Read also: EHR interoperability: Importance, Issues, and Solutions
FHIR for Optimizing Workflows
By leveraging the FHIR format, organizations can integrate clinical and administrative data from various sources into a single repository. This approach enhances data accessibility, consistency, and interoperability.
FHIR was used to address the challenges of automating appointment scheduling and insurance claims processing of Hong Kong’s largest third-party administrators (TPA). A custom FHIR facade was deployed for appointment management, enabling real-time data exchange to book appointments and manage patient check-ins. Simultaneously, a centralized Clinical Data Repository (CDA) was established to aggregate clinical data from multiple Electronic Health Record (EHR) systems, ensuring comprehensive data availability for decision-making.
How to Work With the FHIR Data Model?
The complexity and diversity of clinical data can challenge effective FHIR implementation. The data mapping can help integrate healthcare data that come in legacy formats into the FHIR standard data model.
Achieving seamless communication and interoperability in healthcare requires mapping healthcare data to HL7 FHIR. However, the complexity and diversity of clinical data make FHIR implementation challenging. The Kodjin FHIR Mapper addresses the complexities of data mapping, making FHIR implementation more efficient and less time-consuming. This tool employs different functionalities to map one resource into another.
With the Kodjin Data mapper, data analysts can easily customize resource templates to meet specific requirements. The mapper utilizes functions like _if, _ifnot, _foreach, and _flatten to map resources accurately and effectively. Additionally, the Kodjin FHIR Mapper serves as a FHIR facade, simplifying complex backend processes to present a user-friendly interface for FHIR data mapping in healthcare. It also facilitates more straightforward hl7 data integration with third-party systems, enhancing care coordination. The mapper ensures data accuracy, consistency, and quality, improving patient care.
By mapping healthcare data to FHIR, healthcare organizations can ensure that their data is standardized, structured, and ready for exchange between different systems and applications.
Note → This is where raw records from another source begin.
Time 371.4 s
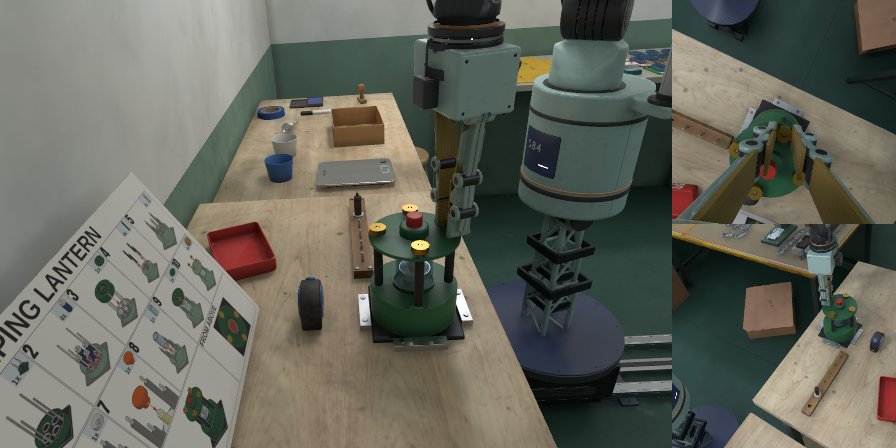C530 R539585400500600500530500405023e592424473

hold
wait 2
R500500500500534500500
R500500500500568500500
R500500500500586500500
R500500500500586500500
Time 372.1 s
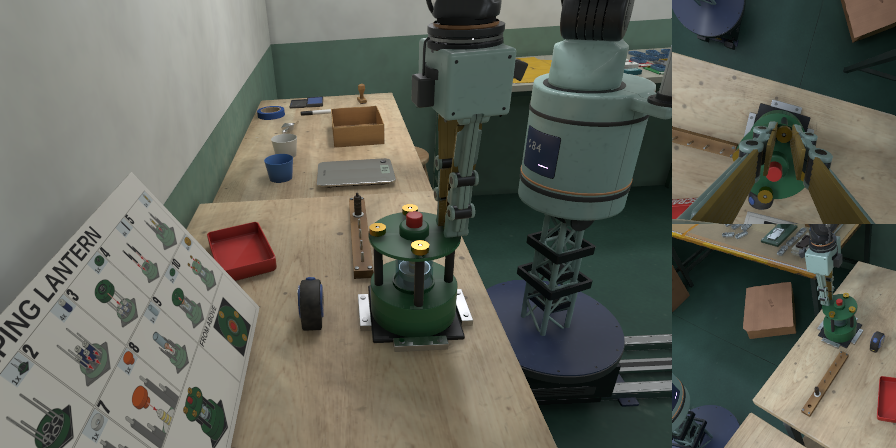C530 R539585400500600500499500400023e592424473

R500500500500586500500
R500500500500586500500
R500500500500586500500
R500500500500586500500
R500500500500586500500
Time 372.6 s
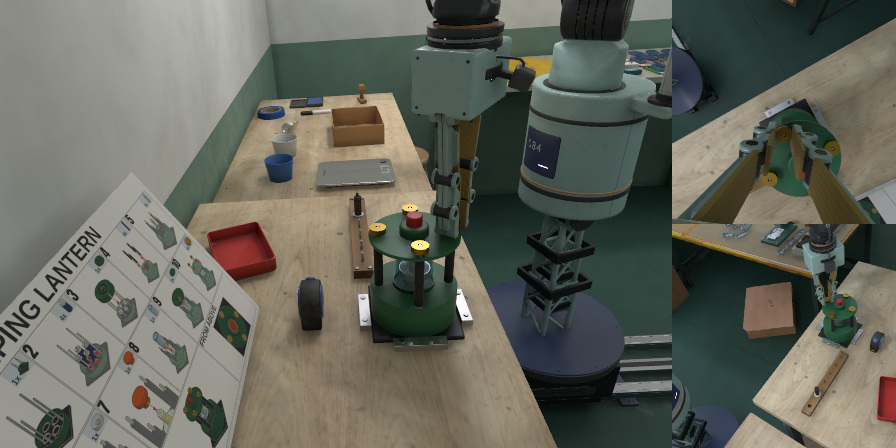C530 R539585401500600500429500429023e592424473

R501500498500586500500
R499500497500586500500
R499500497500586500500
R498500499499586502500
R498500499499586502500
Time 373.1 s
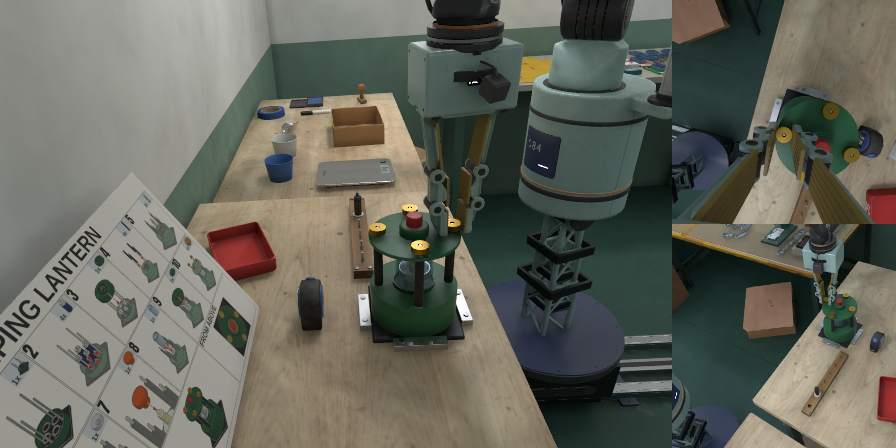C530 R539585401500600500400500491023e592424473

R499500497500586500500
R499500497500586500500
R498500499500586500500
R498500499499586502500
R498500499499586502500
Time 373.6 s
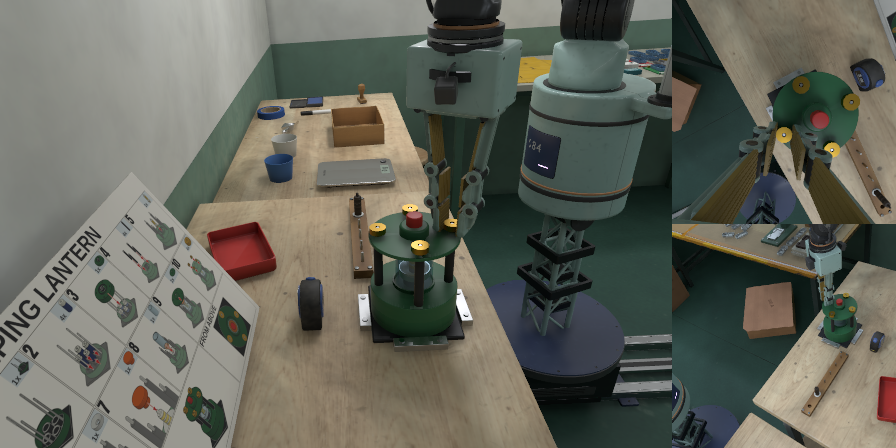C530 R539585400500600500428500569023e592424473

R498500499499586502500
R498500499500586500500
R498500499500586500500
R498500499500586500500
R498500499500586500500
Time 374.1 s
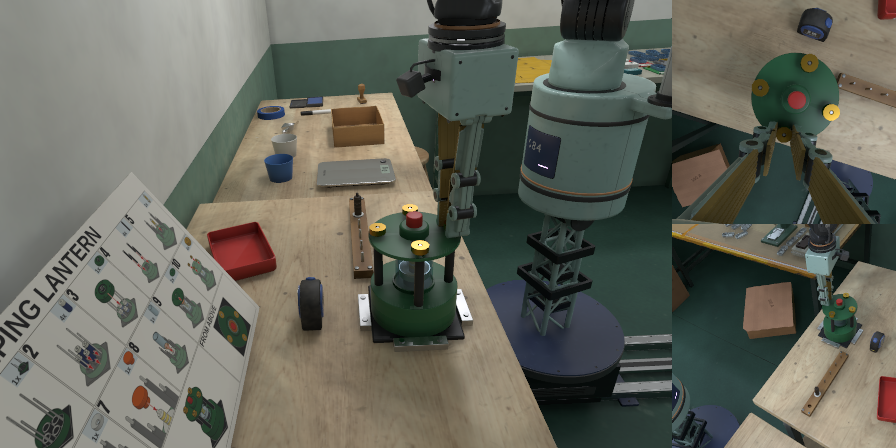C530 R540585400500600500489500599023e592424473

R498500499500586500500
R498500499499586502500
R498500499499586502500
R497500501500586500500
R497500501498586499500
Our certified FHIR experts have extensive experience mapping healthcare data to to resources in the FHIR format using proven methodologies to ensure the highest accuracy of the mapping. By partnering with Kodjin, you can save time and resources while ensuring your data is mapped according to the HL7 FHIR data standard. We are ready to direct our extensive experience, energy, and healthcare domain expertise to your project’s best advantage.
Wrap-up
As healthcare technology advances, the popularity of the FHIR standard grows since this standard allows for addressing the challenges of healthcare data management and healthcare data interoperability.
There are several efficient ways to implement the FHIR approach to data management and exchange, even without the need to build an FHIR-first system from scratch. Edenlab’s team of FHIR engineers will help you with FHIR implementation and healthcare data exchange optimization.
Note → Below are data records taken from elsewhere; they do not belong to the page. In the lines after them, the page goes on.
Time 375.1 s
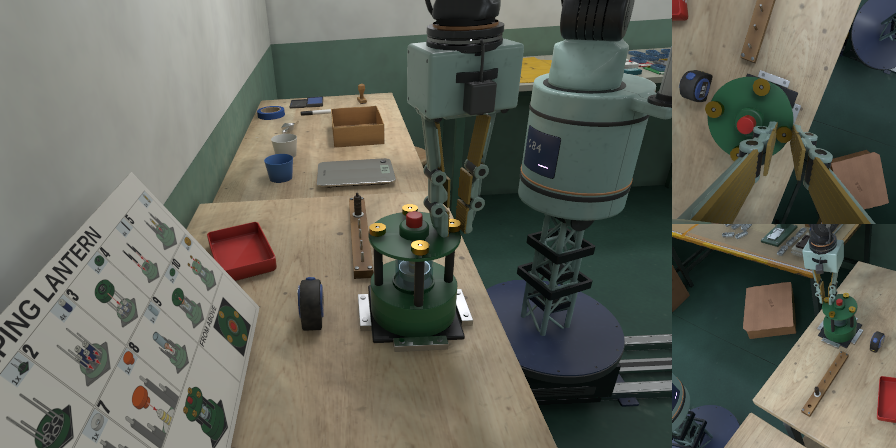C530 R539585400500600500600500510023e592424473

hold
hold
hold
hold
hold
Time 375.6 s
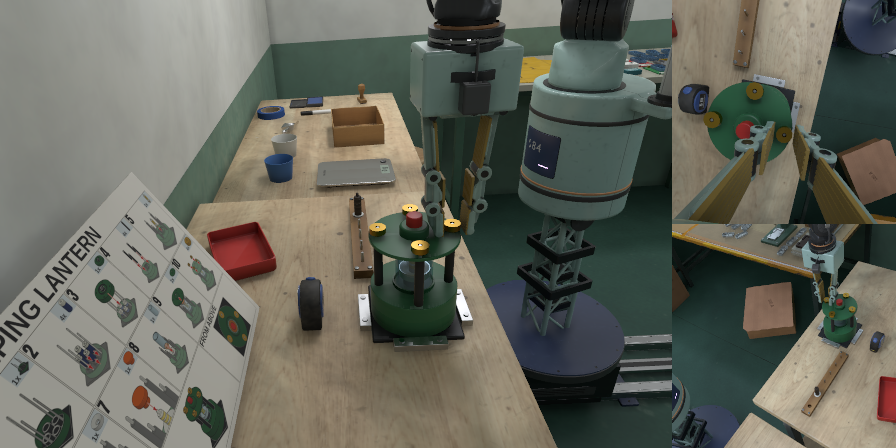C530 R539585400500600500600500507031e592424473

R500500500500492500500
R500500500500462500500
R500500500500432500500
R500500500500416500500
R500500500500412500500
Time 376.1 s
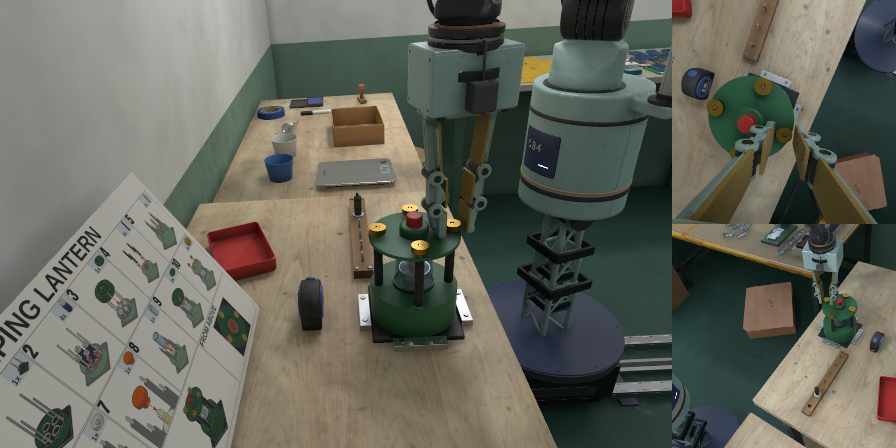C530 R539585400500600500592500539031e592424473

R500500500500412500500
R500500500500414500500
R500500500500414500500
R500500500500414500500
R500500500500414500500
Schedule a consultation with our FHIR experts to get details on the custom FHIR development services and to explore what tools from the Kodjin Interoperability Suite will cover your project’s needs.
FAQ
What are the advantages of the FHIR Data Model in Healthcare?
The FHIR data model allows for applying a standardized data exchange mechanism, facilitating seamless communication among various healthcare systems.
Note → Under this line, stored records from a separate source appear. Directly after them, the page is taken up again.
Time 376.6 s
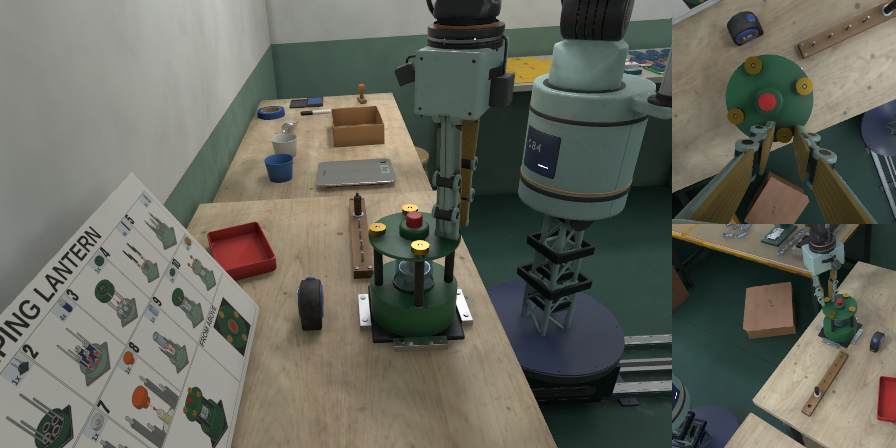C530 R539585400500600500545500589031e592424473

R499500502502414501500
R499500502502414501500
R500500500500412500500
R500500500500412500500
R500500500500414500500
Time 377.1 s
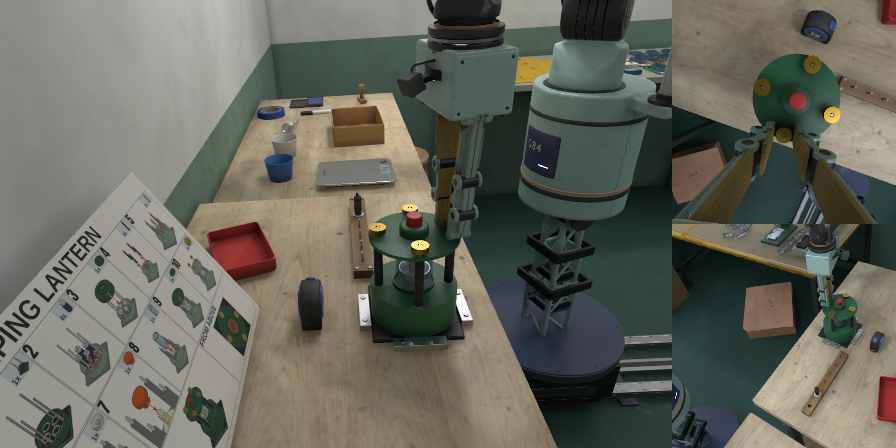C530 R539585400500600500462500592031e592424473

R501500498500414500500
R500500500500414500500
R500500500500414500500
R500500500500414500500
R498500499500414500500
How does FHIR impact decision-making in healthcare?
Resources allow for consistent data representation, which supports semantic interoperability, where exchanged data retains its meaning across diverse systems, ensuring accurate data-driven decision-making.
How to Implement FHIR?
Health organizations can ensure effective FHIR implementation by assessing current workflows, selecting appropriate resources, and using tools like the Kodjin FHIR Mapper for seamless data integration.